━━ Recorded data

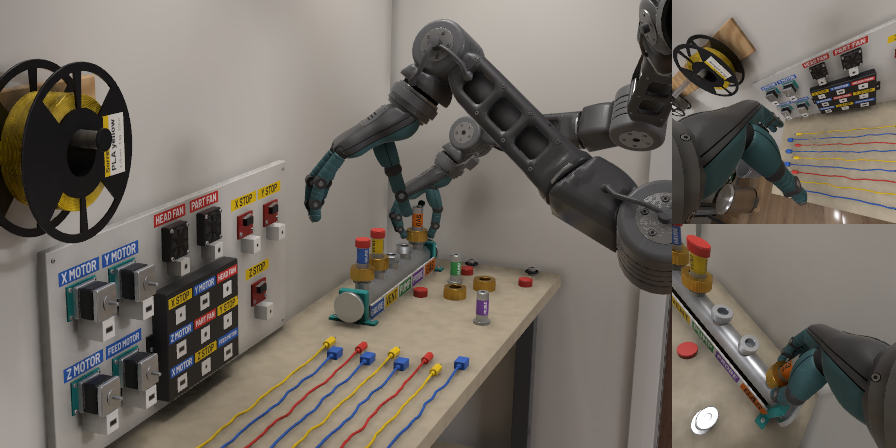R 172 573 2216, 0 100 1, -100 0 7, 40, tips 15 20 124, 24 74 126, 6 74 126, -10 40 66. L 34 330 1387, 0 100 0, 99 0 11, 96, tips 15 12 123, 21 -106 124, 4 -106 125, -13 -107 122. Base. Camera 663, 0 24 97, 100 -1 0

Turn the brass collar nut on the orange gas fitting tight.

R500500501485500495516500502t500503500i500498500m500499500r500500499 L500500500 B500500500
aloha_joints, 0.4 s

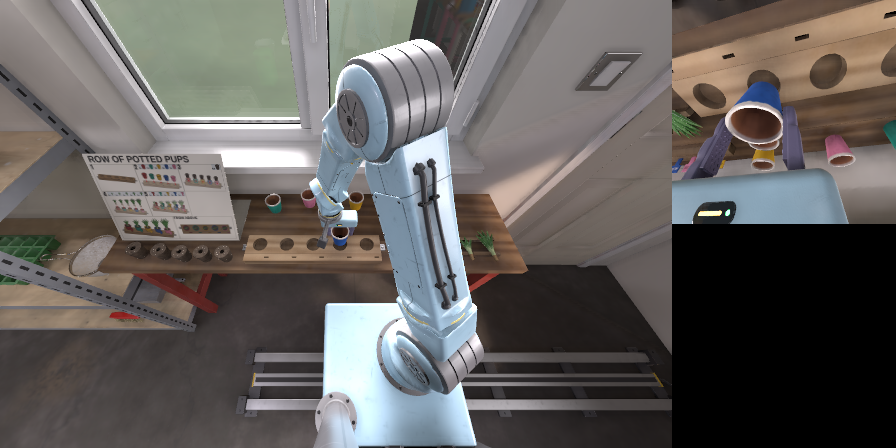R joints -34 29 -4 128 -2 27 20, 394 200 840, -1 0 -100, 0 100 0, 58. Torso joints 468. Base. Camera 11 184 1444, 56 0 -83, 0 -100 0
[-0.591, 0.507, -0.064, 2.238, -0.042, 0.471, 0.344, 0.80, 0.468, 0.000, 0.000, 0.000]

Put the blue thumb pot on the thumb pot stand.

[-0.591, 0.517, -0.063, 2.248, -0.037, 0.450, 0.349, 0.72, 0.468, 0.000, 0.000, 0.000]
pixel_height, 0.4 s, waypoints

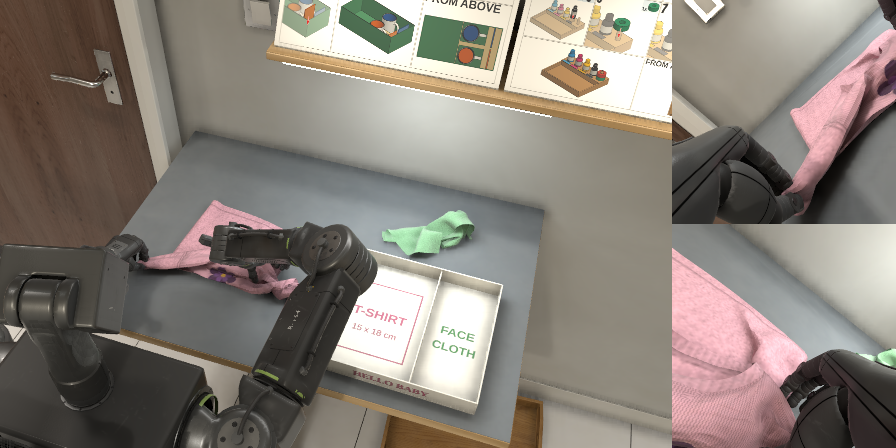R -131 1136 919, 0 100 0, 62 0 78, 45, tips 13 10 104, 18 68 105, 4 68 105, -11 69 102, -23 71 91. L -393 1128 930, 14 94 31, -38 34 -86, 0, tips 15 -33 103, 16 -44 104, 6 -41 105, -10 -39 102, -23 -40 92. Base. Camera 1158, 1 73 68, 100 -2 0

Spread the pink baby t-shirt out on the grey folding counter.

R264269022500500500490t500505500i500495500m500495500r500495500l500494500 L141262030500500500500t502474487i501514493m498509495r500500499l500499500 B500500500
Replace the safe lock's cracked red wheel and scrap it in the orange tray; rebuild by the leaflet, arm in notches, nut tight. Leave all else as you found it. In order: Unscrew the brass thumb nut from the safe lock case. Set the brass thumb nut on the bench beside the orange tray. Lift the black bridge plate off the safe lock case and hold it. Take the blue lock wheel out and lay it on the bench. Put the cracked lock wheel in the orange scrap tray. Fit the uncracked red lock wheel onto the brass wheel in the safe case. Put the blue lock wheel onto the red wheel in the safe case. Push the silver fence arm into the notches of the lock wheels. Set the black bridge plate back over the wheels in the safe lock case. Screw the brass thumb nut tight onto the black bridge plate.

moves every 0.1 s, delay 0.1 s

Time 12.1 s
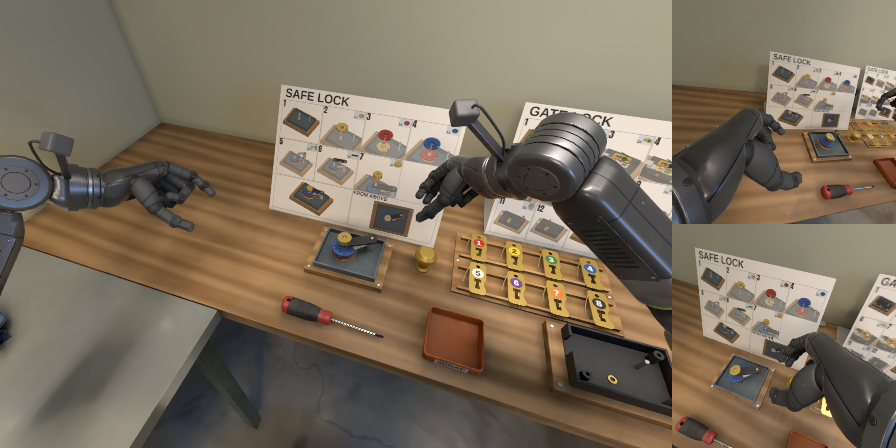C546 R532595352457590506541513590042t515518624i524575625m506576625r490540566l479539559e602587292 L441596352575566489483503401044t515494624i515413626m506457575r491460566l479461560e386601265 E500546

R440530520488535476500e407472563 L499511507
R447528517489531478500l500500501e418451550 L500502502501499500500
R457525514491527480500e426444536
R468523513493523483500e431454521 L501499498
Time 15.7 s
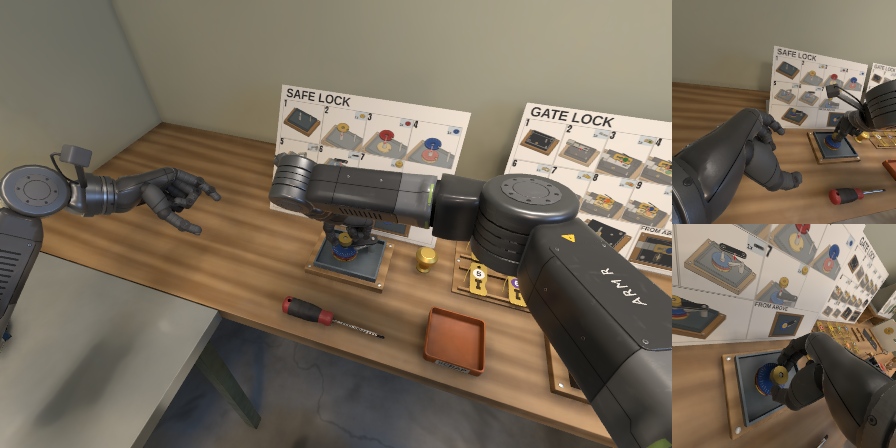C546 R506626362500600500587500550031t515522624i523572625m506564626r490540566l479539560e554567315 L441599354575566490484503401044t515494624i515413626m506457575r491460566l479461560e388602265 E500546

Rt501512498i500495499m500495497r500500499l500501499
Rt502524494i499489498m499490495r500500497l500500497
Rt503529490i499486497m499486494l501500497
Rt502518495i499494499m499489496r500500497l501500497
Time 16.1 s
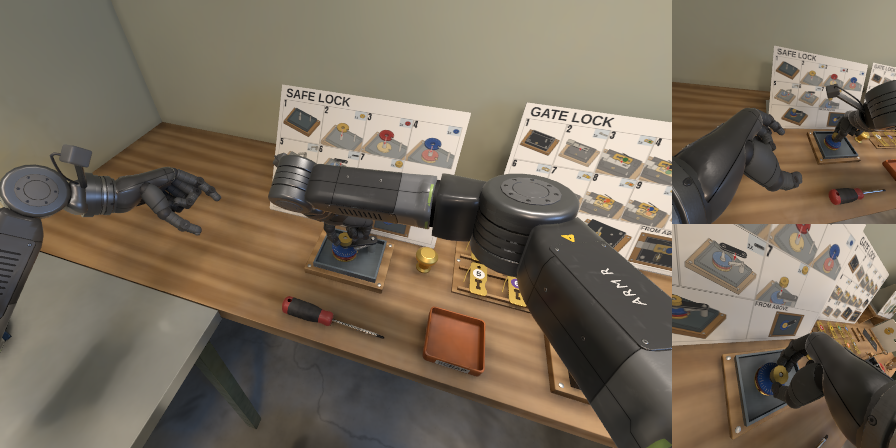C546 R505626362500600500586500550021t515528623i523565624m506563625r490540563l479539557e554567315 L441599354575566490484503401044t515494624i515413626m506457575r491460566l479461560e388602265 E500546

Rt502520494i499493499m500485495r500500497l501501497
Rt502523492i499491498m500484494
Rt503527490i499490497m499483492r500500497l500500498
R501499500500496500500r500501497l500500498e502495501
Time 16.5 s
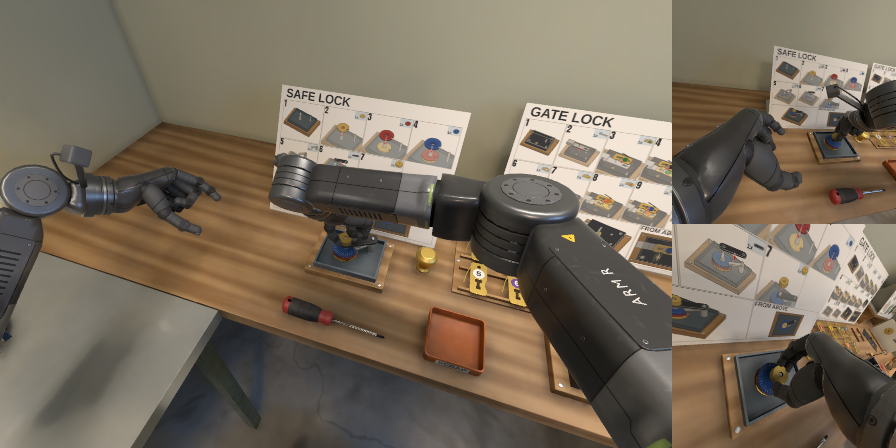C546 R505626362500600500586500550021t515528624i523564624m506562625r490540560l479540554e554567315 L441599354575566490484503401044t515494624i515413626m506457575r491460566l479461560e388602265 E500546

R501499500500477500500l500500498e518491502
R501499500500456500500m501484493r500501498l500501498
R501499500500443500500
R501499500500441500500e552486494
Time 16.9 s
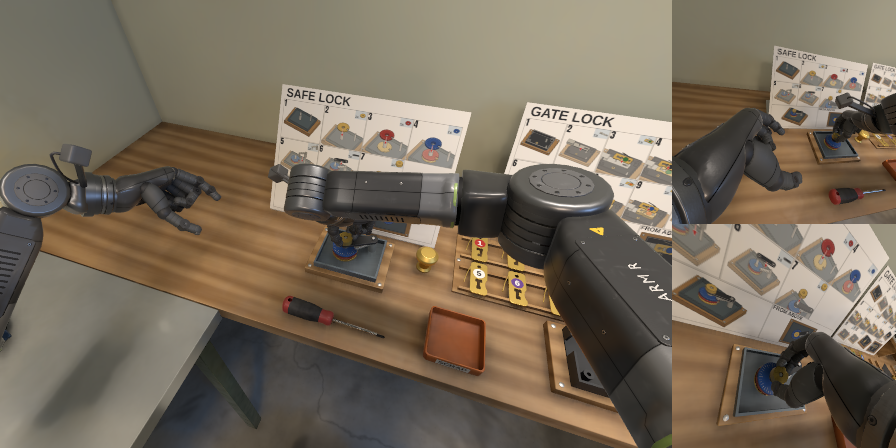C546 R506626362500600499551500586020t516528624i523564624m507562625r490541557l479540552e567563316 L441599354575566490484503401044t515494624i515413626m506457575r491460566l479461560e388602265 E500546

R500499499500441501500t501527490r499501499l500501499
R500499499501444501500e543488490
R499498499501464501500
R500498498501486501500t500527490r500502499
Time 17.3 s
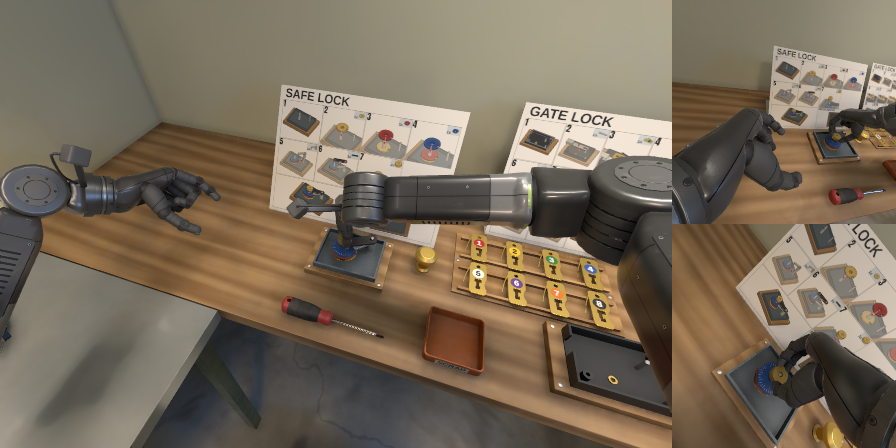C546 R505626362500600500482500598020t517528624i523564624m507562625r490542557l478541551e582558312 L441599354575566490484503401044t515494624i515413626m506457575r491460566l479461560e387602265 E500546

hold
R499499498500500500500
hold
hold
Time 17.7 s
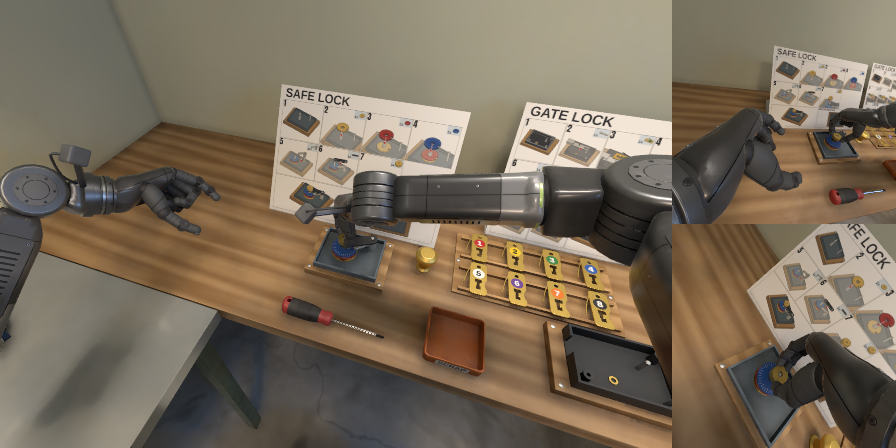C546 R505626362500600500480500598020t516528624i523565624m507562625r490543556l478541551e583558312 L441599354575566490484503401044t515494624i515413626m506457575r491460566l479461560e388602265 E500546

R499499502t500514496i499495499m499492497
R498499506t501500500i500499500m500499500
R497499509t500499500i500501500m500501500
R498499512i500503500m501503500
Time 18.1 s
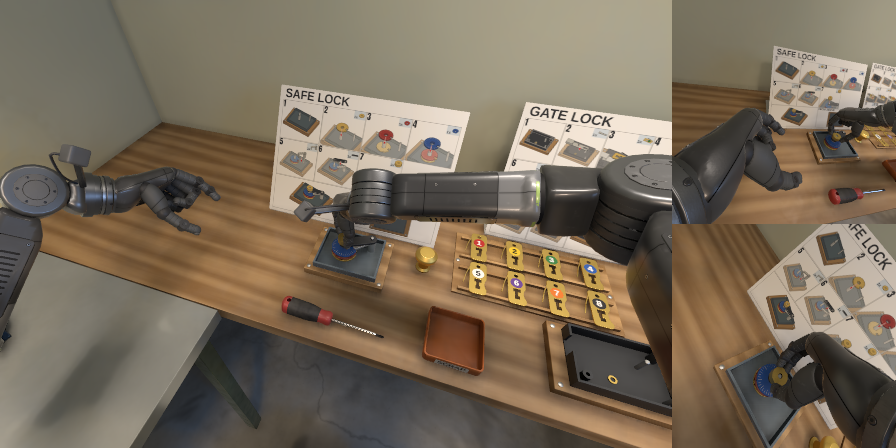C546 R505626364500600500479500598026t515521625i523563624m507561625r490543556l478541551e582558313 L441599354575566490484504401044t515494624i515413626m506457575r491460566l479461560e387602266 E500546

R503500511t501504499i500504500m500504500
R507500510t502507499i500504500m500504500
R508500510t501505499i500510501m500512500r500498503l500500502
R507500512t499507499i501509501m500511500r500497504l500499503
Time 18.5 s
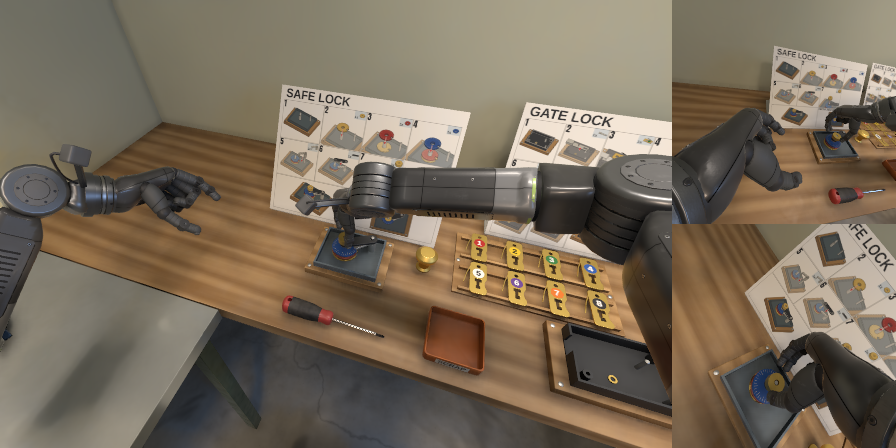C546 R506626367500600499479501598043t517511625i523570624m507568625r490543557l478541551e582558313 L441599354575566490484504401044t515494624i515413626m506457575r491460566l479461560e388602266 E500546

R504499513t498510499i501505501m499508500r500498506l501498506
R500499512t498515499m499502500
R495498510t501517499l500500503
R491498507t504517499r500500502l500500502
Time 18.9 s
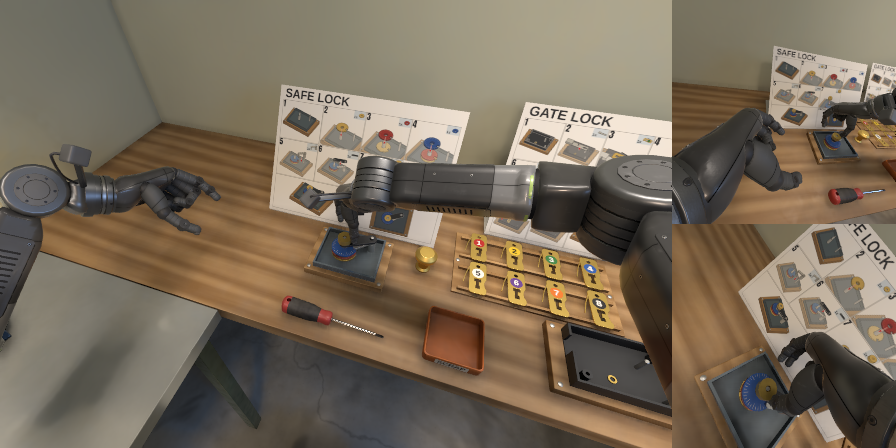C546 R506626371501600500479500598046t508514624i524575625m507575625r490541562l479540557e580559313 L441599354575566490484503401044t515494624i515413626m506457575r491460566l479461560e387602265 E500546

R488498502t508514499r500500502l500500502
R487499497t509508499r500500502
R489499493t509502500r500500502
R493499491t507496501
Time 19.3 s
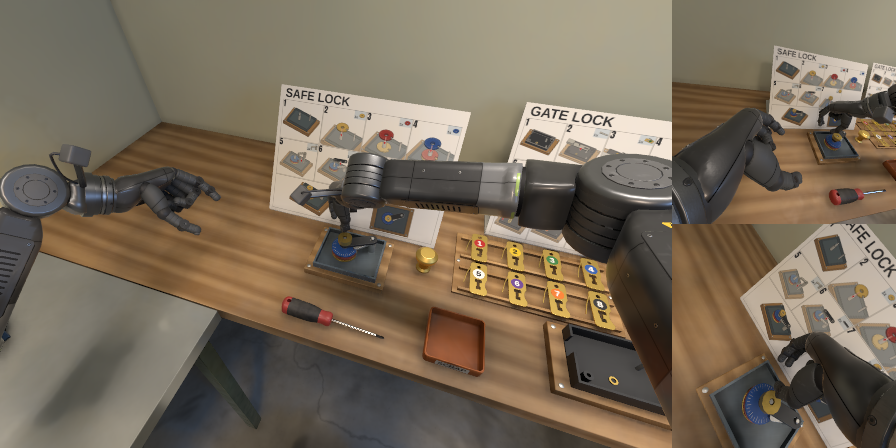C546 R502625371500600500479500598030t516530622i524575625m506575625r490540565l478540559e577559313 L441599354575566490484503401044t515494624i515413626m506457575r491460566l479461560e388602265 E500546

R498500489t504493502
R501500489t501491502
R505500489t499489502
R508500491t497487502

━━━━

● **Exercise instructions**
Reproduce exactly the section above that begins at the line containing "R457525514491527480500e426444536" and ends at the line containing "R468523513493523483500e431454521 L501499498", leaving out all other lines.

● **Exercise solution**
R457525514491527480500e426444536
R468523513493523483500e431454521 L501499498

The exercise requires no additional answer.